La dinamica dell’azione politica del Partito Democratico è molto semplice. Si parte dal presupposto che bisogna affrontare una questione e superare l’eventuale ostacolo che insorge. E il Pd quindi elabora idee e spende energie per trasformare l’ostacolo in norma e per mantenere inalterata la questione. Adducendo giustificazioni sostanzialmente imbecilli, per difendere l’indifendibile

Cercherò di essere schematico.

È già successo con la questione dei diritti per le persone LGBT.

  • La questione era: occorre dare diritti e tutele a vario titolo a gay, lesbiche, bisessuali, trans, ecc.
  • L’ostacolo: la matrice cattolica del partito, che poi rappresenta (secondo loro) la comunità dei fedeli del paese non è d’accordo.
  • La soluzione: si fa una legge, come quella attualmente in discussione sull’omofobia, che permetta all’ala cattolica del partito di essere omofoba e non si danno reali garanzie ai/lle destinatari/e del provvedimento in questione.
  • Giustificazione: il governo di larghe intese prevede che anche il PdL possa dire la sua in merito e poi meglio poco che nulla.

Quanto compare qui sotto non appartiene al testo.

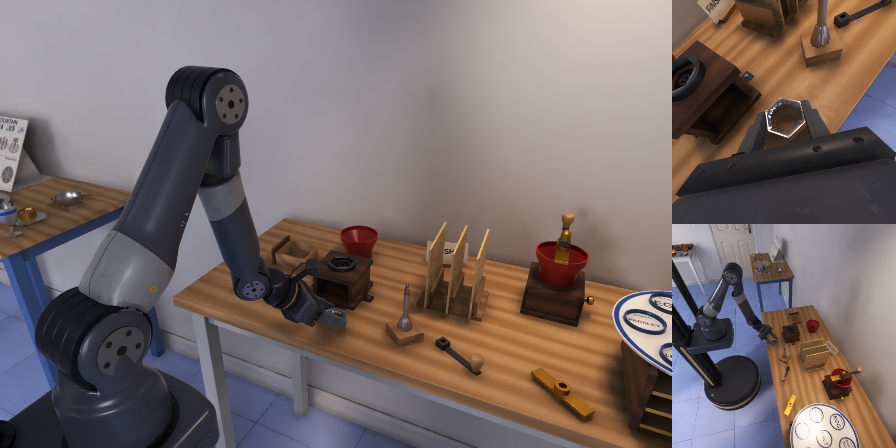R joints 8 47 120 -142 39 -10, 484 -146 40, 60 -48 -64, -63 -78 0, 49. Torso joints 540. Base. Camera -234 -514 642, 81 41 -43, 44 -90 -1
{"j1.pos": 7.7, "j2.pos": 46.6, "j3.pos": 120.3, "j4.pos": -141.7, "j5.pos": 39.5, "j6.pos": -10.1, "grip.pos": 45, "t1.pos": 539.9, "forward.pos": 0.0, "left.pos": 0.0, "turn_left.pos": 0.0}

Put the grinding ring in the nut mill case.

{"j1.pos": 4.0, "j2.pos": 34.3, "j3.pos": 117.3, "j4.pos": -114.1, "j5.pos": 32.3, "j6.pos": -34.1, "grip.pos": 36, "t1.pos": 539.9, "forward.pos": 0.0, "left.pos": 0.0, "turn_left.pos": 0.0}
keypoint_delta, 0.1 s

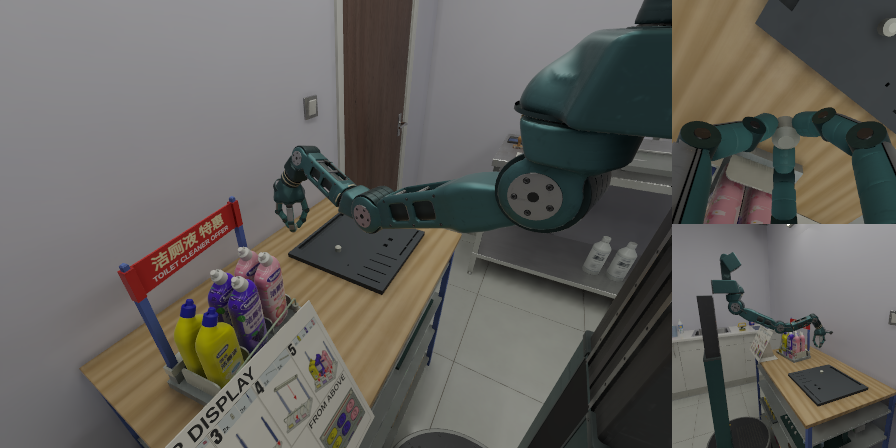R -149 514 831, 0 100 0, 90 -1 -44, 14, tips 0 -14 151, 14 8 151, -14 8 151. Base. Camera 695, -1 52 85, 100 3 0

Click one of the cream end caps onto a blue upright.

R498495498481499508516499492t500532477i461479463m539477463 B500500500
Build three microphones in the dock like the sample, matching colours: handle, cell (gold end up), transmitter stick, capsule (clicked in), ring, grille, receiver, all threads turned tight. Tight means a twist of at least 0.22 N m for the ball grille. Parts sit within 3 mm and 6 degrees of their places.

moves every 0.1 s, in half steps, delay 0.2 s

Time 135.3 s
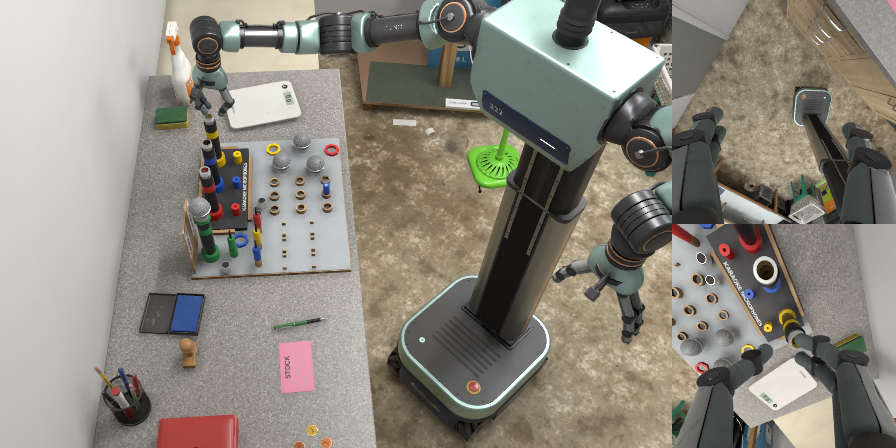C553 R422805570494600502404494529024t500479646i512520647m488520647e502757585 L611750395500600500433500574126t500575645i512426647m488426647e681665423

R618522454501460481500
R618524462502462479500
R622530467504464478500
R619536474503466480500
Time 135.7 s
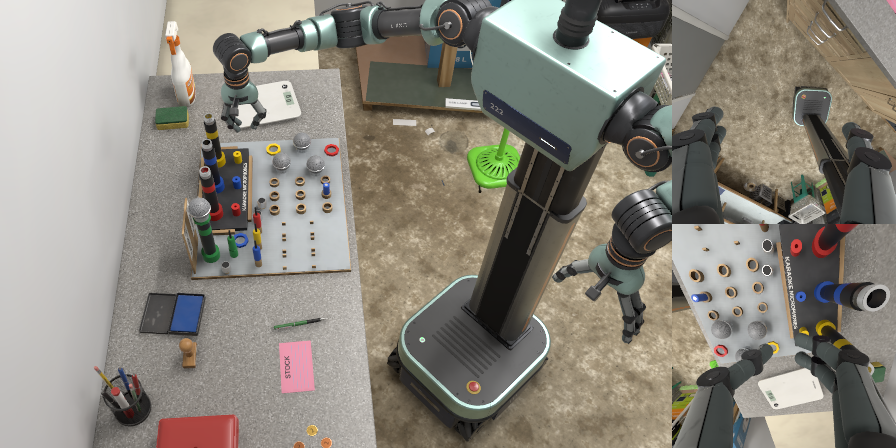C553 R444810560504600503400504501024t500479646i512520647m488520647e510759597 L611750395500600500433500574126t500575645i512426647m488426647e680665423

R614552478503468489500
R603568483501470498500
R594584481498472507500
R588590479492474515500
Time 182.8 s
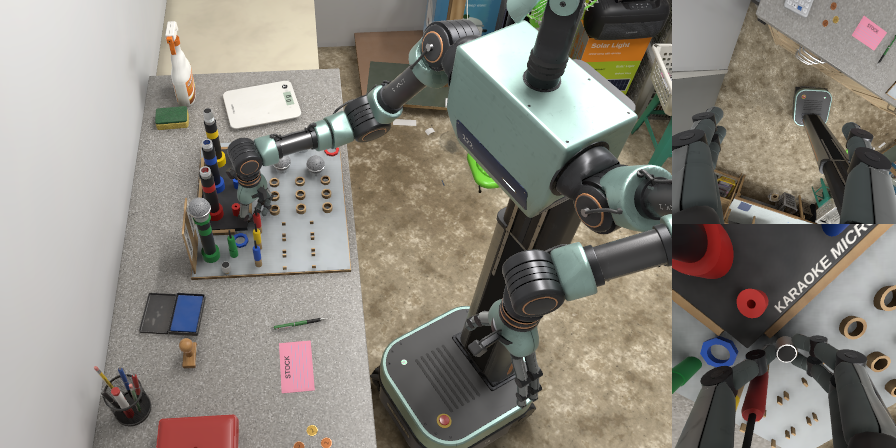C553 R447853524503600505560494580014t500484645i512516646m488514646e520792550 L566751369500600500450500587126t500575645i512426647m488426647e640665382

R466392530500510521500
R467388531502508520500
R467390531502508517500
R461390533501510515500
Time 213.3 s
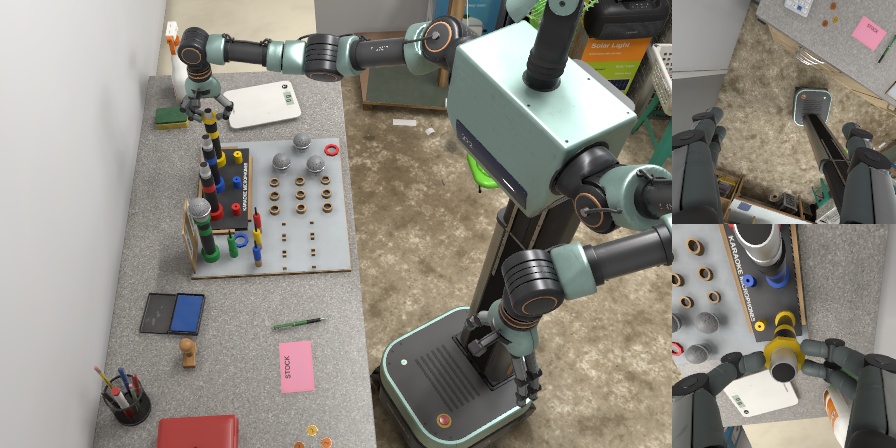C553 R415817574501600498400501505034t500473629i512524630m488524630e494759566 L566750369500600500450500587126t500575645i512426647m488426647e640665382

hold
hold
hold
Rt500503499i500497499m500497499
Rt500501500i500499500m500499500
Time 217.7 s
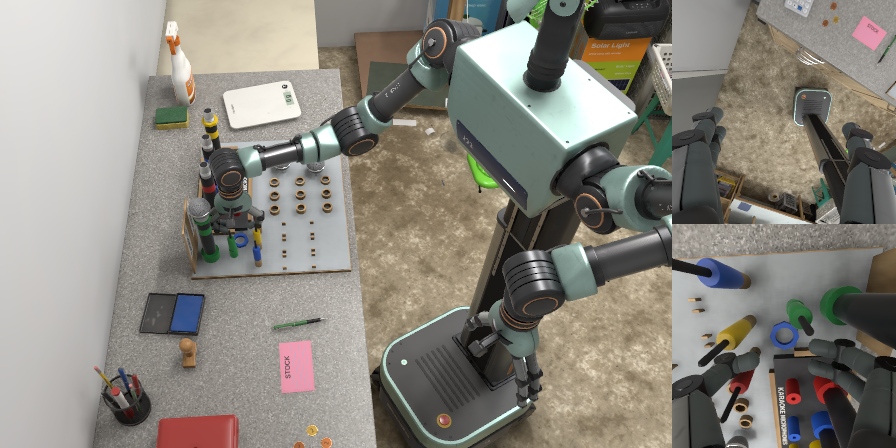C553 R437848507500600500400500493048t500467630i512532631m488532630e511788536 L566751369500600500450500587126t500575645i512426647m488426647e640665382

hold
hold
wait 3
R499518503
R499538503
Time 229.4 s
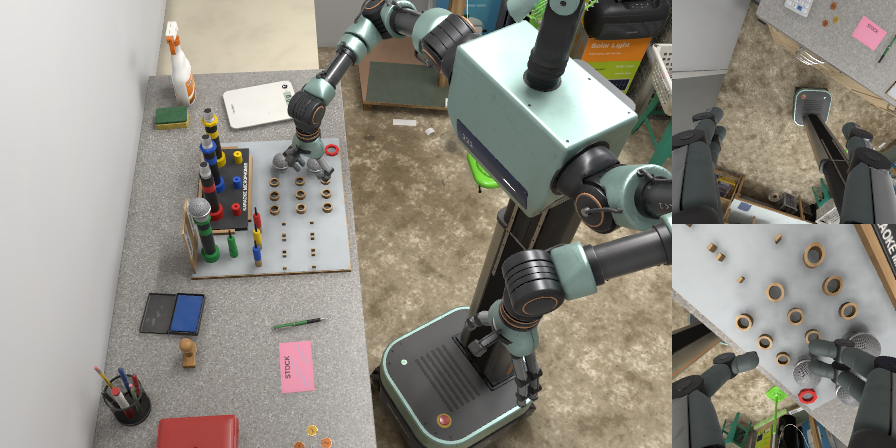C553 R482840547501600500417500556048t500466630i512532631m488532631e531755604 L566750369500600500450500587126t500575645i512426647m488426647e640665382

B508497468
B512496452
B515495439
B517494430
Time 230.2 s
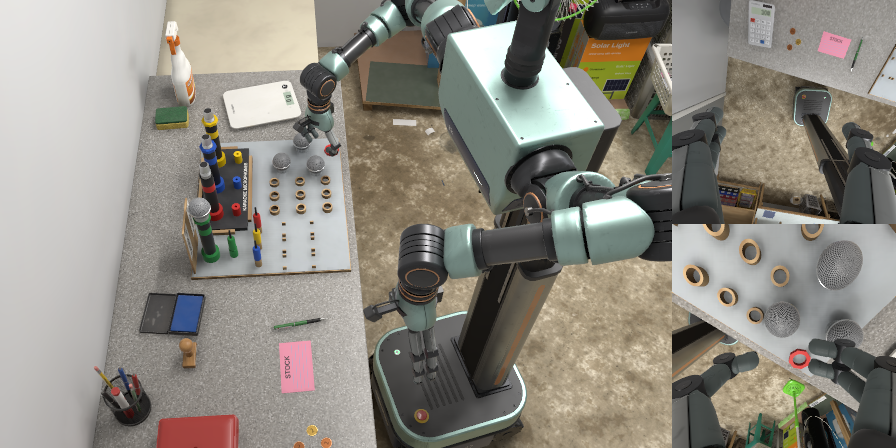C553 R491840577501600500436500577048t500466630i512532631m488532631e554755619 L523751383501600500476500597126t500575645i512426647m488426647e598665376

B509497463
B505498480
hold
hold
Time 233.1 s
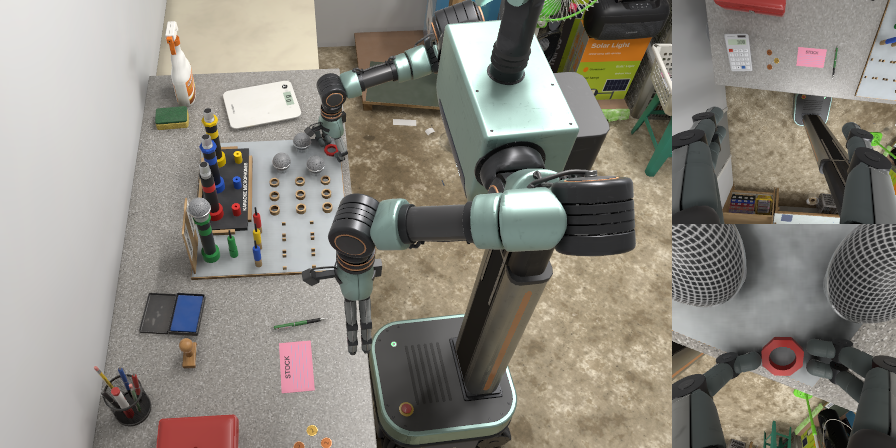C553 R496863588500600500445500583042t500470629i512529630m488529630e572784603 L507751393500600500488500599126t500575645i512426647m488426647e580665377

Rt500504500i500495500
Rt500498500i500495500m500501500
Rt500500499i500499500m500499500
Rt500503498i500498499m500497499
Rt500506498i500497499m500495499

In passato è successo coi DiCo. I gay e le lesbiche volevano un provvedimento che riconoscesse le loro unioni di fronte allo Stato. Il Pd elaborò un DL che sanciva, invece, per legge che due gay o due lesbiche non costituivano una coppia. Queste “non coppie” potevano avere determinati diritti, ma dimezzati, a condizione che dimostrassero una moralità maggiore rispetto alle coppie sposate – per cui i diritti arrivano invece subito e per intero. Con la giustificazione che bisognava assecondare anche le idee degli omofobi, pardon, del cattolici. E poi, va da sé, meglio poco che nulla.

Adesso succede con l’ennesimo ddl salva-Berlusconi, stavolta firmato da Zanda e da altri senatori democratici. Ripercorriamo lo schema appena proposto.

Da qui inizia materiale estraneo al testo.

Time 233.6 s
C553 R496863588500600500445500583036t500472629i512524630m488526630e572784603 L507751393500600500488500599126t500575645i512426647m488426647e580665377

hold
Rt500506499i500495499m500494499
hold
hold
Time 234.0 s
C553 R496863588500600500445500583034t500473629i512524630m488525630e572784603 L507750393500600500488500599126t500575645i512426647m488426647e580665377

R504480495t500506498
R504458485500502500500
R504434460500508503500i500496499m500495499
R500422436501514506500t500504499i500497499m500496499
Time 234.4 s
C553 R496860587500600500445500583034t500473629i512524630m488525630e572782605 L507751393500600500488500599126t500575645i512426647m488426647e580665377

  • Questione: Berlusconi, in quanto accusato e giudicato da un tribunale di aver commesso reati, non può più sedere in Parlamento.
  • Ostacolo: il PdL è un alleato di governo, per cui se Berlusconi viene condannato a essere ineleggibile, il PdL fa saltare il governo.
  • Soluzione proposta: cambiamo la legge e, tramite l’incompatibilità, permettiamo a Berlusconi di rimanere in Parlamento per almeno un anno… (poi magari cade il governo, Berlusconi viene rieletto e si fa una legge apposita che lo salverà definitivamente).
  • Giustificazione: la legge esistente è vecchia va rinnovata, con una più moderna (sì, eliminando la pena e sostituendola con un favore a chi la pena dovrebbe scontarla).

Quest’altra perla di politica piddina si aggiunge a una lunghissima serie di favori fatti al leader della destra italiana. Epifani si difende: la proposta è vecchia di un mese. Non si rende conto, evidentemente, come questa dichiarazione aggravi la posizione del suo partito. Evidentemente dentro il Pd vogliono prevenire l’azione della giustizia con leggi ad personam che, stavolta, arrivano addirittura con l’avallo dell’elettorato del centro-sinistra. E pensare che con il voto sulla sospensione dei lavori parlamentari pensavamo di aver raggiunto il colmo…

Credo che i tempi siano maturi per la fusione tra Pd e PdL. Finalmente ex compagni e supporter di Silvio potranno stare tutti in un’unica squadra. E, tanto per ritornare sul discorso d’apertura, potranno pure essere omofobi, senza sensi di colpa.